Practical decision guide
Pick Evo 2 when…
- You need zero-shot variant scores anywhere in the genome.
- Long-range regulatory context matters for your variants.
- You want generative sequence design as part of the workflow.
- You are already using a hosted API and the model cost is abstracted away.
Pick AlphaGenome when…
- Your focus is specifically on regulatory elements.
- You want a model that was trained with functional annotation tracks as supervision.
- Stability and calibration matter as much as raw ranking performance.
Pick DNABERT when…
- You need a cheap baseline to compare against.
- Your task is narrow enough that a k-mer-level model is sufficient.
- You lack GPU resources for the larger models.
Running Evo 2 through SciRouter
The most practical of the three to access is Evo 2, which is available through the DNA Lab workspace.

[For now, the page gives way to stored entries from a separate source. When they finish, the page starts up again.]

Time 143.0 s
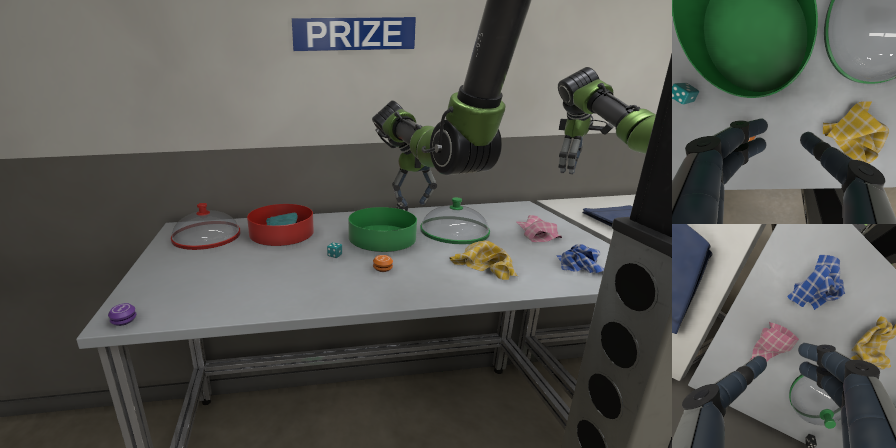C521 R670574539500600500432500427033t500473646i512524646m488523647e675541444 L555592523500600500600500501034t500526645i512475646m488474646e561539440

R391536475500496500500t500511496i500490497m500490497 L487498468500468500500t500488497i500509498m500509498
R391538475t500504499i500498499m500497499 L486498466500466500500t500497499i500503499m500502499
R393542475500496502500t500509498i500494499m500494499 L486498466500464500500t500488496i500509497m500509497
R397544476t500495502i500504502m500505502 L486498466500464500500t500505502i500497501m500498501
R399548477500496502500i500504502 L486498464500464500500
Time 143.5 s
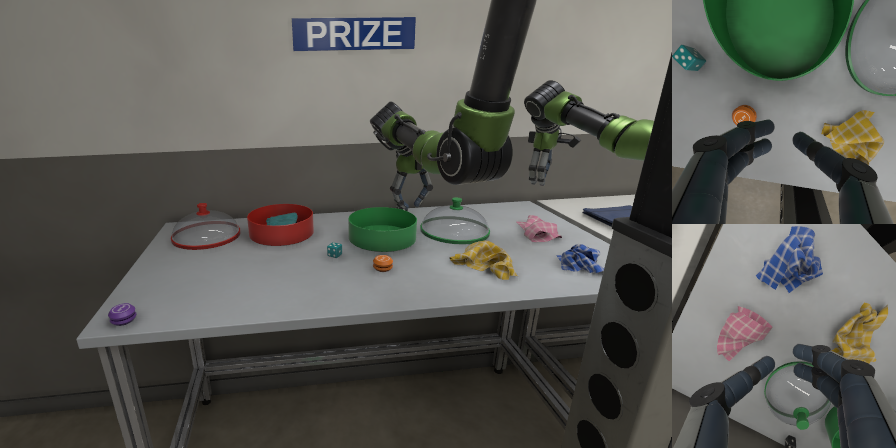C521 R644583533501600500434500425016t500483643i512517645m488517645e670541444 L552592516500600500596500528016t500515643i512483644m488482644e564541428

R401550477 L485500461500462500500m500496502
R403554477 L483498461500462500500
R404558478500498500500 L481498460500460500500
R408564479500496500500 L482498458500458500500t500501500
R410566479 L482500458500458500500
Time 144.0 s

You can POST a reference sequence and a list of variants and receive log-likelihood ratios in a single response. The Evo 2 tool page documents the request and response schemas. AlphaGenome and DNABERT are not currently hosted through SciRouter — run those directly if you need them, or keep an eye on the tools index for updates.
Bottom line
Evo 2 is the current state of the art for zero-shot variant scoring across the genome. AlphaGenome is the strongest regulatory-focused option. DNABERT remains a useful cheap baseline. Most real projects benefit from using more than one, and the best workflows combine a DNA-level model with a protein-level predictor for coding variants.